The ARI-03 protocol is concerned about uniformly spreading out the load on the Certificate Authorities (CAs) ACME[2] server. I don't object to that idea in isolation, but in the real world of conflicting social objectives that goal seems to me to be unreasonably burdensome to client software design and implementation. This suggests to me the common pasture problem. CA rate limits will not be obviated by ARI or communal cooperation in an actual ecosystem.

Perhaps you have read some version of the online essay or ebook: Eric S. Raymond, “The Cathedral and the Bazaar”. (A source: The Cathedral and the Bazaar)

I am trying to understand how my personal ACME[2] client could use ARI. I have two design issues with the algorithm for time selection. I am aware that I am not a very knowledgeable programmer and ask for thoughtful philosophical or practical opinions. I have not (yet?) read all of RFC 9773. I have read all of Frank, “An Engineer’s Guide to Integrating ARI into Existing ACME Clients”. When I did, I had design concerns only with the section: “Step 5: Selecting a specific renewal time”.

Section “Step 5: Selecting a specific renewal time”:
draft-ietf-acme-ari provides a suggested algorithm for determining when to renew a certificate. This algorithm is not mandatory, but it is recommended.

  1. Select a uniform random time within the suggested window.
  2. If the selected time is in the past, attempt renewal immediately.
  3. Otherwise, if the client can schedule itself to attempt renewal at exactly the selected time, do so.
  4. Otherwise, if the selected time is before the next time that the client would wake up normally, attempt renewal immediately.
  5. Otherwise, sleep until the next normal wake time, re-check ARI, and return to “1.”

For Lego, we implemented the above logic in the following function:

func (r *RenewalInfoResponse) ShouldRenewAt(now time.Time, willingToSleep time.Duration) *time.Time {

  // Explicitly convert all times to UTC.
  now = now.UTC()
  start := r.SuggestedWindow.Start.UTC()
  end := r.SuggestedWindow.End.UTC()

  // Select a uniform random time within the suggested window.
  window := end.Sub(start)
  randomDuration := time.Duration(rand.Int63n(int64(window)))
  rt := start.Add(randomDuration)

  // If the selected time is in the past, attempt renewal immediately.
  if rt.Before(now) {
    return &now
  }

  // Otherwise, if the client can schedule itself to attempt renewal at exactly the selected time, do so.
  willingToSleepUntil := now.Add(willingToSleep)
  if willingToSleepUntil.After(rt) || willingToSleepUntil.Equal(rt) {
    return &rt
  }

  // TODO: Otherwise, if the selected time is before the next time that the client would wake up normally, attempt renewal immediately.
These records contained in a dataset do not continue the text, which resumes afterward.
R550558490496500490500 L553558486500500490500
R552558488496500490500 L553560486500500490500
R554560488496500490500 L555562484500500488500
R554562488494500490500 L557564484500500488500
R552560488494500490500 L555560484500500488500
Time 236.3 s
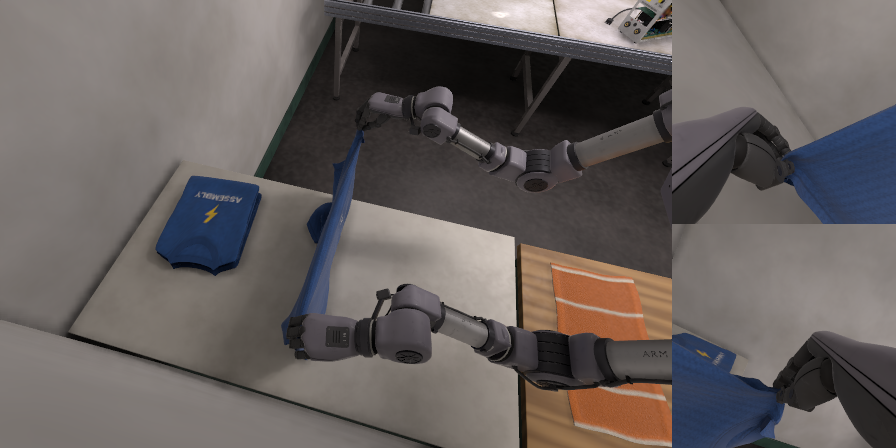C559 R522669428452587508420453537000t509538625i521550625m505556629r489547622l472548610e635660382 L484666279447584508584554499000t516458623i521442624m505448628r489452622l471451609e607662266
  // Otherwise, sleep until the next normal wake time.

  return nil

}

I notice the phrase ‘not mandatory’. RFC 9776 has this:

Clients MUST attempt renewal at a time of their choosing based on the suggested renewal window. The following algorithm is RECOMMENDED for choosing a renewal time:

Notice two details of the example implementation from Frank, Step 5:

(1) Step 3 of the algorithm in Frank, the section for Step 5 is ‘if the client can schedule itself to attempt renewal at exactly the selected time, do so’. Without a master process or thread controlling worker processes or threads, the only ways to schedule for the exact time are to ‘tell the scheduler how to schedule’ or sleep the current process. The example seems to sleep the current process.

I don't want to integrate a scheduler into my ACME[2] client for what should be obvious reasons, or you know something I don't know, and that I would like to know. I don't want to sleep my client process because it is doing all the renewals in its purview in sequence. ARI is designed to address security breaches. Maybe a certification to be considered by my client for renewal has an a security issue more dire than the issue of the currently considered certification.

(2) Step 4 of Frank, the section for Step 5 is ‘if the selected time is before the next time that the client would wake up normally, attempt renewal immediately’. How does the code know what the time of the next scheduled run is? Do I query systemd? Do you query something else? A second source of truth that is easily outdated by changing the scheduling per the scheduler program of choice?

Step 5 of Frank, the section for Step 5 is ‘sleep until the next normal wake time, re-check ARI, and return to “1.”’ That I can do. However, the corresponding step in RFC 9776 is ‘sleep until the time indicated by the Retry-After header and return to Step 1’. I have an issue with sleeping the client program as noted.

All of my concerns have to do with futuristic computations and scheduling changes. My design intentions are to have a scheduling-ignorant client. If I omit preemptively immediate invocation and invocation scheduling for a particular certification, which I would do with my client software, then I am potentially late according to the AC's renewal window that is potentially not yet begun and is certainly not yet over.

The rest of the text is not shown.